On the Fishbowl Effect or Why Aquariums are Inhumane
I know that I am supposed to remain culturally sensitive at all times and I know I’m not supposed to judge people in this culture based on my own cultural mores, but there are some days that that is very, very hard to do. Take for instance, what we refer to as the fishbowl effect.
The fishbowl effect is where we are watched, every second of everyday. Not just subtly or surreptiously observed as people go about their own business. I’m talking about being blatantly stared at. If we go for a walk, people will stop their conversations to watch us walk by. If I sit outside the house to read my book, I have an audience with a minimum participation of about 4. Dinner time is like monkey feeding time at the zoo; if I choose to sit on the porch to eat, that too requires an audience. At least the audience stays about a hundred feet back in the cover of the nearest shelter. That doesn’t apply to times when Jason and I want to train. Then, all bets are off. In the first twenty minutes of training we have yet to acquire an audience of less than 8. This is not an audience at a respectful distance that you can pretend doesn’t exist. This is an audience that sits as close as possible, like 10 feet away. When all I really want to do is work out, I get to do it in front of a group of people as they blatantly and unapologetically stare at me. We made the mistake one day of training during soccer practice. The entire team stopped, came over and sat down in a half circle around us to watch. That same day, a truck drove by, decided what we were doing looked interesting and drove onto the soccer field to join in the watching. It drove away and came back with more people to watch us workout. The first time it was odd, the second time funny and now it has gotten old. I’d really like to practice falling on my ass without the added pressure of twenty pairs of eyes.
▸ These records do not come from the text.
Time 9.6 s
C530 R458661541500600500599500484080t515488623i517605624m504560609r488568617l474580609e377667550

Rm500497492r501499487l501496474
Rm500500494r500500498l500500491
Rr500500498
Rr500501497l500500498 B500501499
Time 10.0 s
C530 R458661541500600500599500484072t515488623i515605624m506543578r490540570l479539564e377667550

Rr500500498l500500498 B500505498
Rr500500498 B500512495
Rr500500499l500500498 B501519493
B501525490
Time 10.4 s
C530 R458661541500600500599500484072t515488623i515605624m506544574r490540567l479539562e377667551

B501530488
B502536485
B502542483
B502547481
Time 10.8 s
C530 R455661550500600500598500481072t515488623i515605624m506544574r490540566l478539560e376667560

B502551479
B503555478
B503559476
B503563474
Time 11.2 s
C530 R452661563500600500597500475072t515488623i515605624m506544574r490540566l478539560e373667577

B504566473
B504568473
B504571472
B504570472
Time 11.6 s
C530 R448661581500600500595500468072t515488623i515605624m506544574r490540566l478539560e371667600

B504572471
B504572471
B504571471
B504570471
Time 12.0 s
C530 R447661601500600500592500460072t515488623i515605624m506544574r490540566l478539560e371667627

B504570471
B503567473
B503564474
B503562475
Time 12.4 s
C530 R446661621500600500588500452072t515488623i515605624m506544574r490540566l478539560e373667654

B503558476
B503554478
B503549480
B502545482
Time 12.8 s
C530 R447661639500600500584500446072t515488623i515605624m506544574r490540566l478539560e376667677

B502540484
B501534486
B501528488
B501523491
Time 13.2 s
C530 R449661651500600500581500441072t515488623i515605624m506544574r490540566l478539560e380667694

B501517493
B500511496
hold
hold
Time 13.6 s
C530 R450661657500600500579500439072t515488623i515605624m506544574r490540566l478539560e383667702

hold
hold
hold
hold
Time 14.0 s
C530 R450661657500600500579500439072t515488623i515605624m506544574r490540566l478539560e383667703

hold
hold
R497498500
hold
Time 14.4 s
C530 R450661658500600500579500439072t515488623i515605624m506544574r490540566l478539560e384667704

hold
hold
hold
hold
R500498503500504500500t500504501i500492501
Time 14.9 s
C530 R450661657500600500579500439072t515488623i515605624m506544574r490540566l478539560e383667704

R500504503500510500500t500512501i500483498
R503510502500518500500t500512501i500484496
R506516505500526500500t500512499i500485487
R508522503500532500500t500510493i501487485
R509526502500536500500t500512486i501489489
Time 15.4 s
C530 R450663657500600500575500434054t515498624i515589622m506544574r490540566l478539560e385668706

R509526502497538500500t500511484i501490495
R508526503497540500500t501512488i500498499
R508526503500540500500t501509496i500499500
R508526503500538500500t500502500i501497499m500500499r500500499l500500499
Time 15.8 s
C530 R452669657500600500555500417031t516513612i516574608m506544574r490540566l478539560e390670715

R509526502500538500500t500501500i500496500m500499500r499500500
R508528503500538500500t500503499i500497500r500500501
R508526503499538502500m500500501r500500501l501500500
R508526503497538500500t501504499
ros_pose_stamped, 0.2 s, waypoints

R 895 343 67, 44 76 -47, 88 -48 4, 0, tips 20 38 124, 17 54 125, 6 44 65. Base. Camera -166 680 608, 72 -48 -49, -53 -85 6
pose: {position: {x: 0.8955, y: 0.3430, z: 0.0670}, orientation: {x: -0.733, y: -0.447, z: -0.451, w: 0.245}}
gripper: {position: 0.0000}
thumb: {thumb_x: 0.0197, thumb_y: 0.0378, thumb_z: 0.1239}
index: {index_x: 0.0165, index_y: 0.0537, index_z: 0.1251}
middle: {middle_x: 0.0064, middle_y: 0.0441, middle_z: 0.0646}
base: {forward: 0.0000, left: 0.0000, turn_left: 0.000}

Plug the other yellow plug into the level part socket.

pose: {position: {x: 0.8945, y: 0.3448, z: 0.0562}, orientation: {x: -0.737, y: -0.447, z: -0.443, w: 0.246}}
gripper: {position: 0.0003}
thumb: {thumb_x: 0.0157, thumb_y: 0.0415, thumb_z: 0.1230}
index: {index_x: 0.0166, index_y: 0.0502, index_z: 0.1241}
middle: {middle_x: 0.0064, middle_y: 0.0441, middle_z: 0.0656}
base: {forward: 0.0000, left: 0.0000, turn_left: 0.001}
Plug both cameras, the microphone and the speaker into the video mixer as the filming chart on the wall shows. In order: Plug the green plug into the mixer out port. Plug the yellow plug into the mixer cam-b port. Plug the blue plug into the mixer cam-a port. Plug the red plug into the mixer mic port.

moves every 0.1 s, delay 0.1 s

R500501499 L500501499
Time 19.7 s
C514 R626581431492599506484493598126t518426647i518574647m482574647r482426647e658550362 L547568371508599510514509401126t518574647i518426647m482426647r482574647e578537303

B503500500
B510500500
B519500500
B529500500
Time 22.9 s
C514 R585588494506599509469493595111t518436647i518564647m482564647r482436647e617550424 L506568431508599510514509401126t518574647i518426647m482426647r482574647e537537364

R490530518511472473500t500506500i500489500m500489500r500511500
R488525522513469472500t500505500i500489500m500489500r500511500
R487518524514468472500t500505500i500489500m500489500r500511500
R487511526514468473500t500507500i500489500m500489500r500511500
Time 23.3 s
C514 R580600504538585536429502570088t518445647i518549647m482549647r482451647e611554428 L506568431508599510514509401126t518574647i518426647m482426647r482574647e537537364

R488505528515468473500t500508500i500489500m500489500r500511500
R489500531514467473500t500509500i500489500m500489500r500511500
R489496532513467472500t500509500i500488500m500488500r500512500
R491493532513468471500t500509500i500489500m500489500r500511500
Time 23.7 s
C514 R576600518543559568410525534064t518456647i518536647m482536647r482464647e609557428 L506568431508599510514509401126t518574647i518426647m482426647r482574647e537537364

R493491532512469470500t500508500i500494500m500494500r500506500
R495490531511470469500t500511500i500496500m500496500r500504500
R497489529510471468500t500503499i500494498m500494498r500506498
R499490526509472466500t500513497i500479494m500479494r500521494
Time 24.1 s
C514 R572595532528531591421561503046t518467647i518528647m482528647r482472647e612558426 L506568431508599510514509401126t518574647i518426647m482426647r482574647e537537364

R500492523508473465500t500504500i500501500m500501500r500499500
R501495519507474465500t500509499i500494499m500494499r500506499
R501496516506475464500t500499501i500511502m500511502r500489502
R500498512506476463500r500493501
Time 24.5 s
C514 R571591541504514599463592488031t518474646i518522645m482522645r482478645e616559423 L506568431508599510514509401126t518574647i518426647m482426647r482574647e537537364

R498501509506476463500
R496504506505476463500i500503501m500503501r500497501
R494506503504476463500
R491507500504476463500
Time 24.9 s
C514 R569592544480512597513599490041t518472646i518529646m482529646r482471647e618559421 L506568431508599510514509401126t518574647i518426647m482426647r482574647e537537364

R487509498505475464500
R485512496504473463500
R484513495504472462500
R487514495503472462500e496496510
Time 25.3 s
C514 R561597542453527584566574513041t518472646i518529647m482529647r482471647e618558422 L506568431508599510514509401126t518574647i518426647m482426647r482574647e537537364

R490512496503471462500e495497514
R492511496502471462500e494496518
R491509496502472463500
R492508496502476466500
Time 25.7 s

I do understand that we are the best amusement to happen since the last volunteer got here and I understand we are doing something that looks interesting. I also understand that in this culture time is a fluid thing and if something more interesting comes up you can drop what you were working on and pursue the new thing. Understanding it doesn’t help. I still feel like a dancing monkey doing tricks for the amusement of others. I think if there was less of a sense of “let me sit and watch” and more of a sense of participation, I wouldn’t mind as much. I think if it were only during training and not every moment I’m outside my house, I wouldn’t mind as much. I think if we were being talked to or treated as part of the community, I wouldn’t mind as much. But right now, I’m feeling like a fish in an aquarium. Here to be stared at but never interacted with. I’m Ni-Van equivalent of 24/7 TV channels.
I don’t think I’ll be going to an aquarium anytime soon. If I do, I might find myself trying to have a conversation with the fish.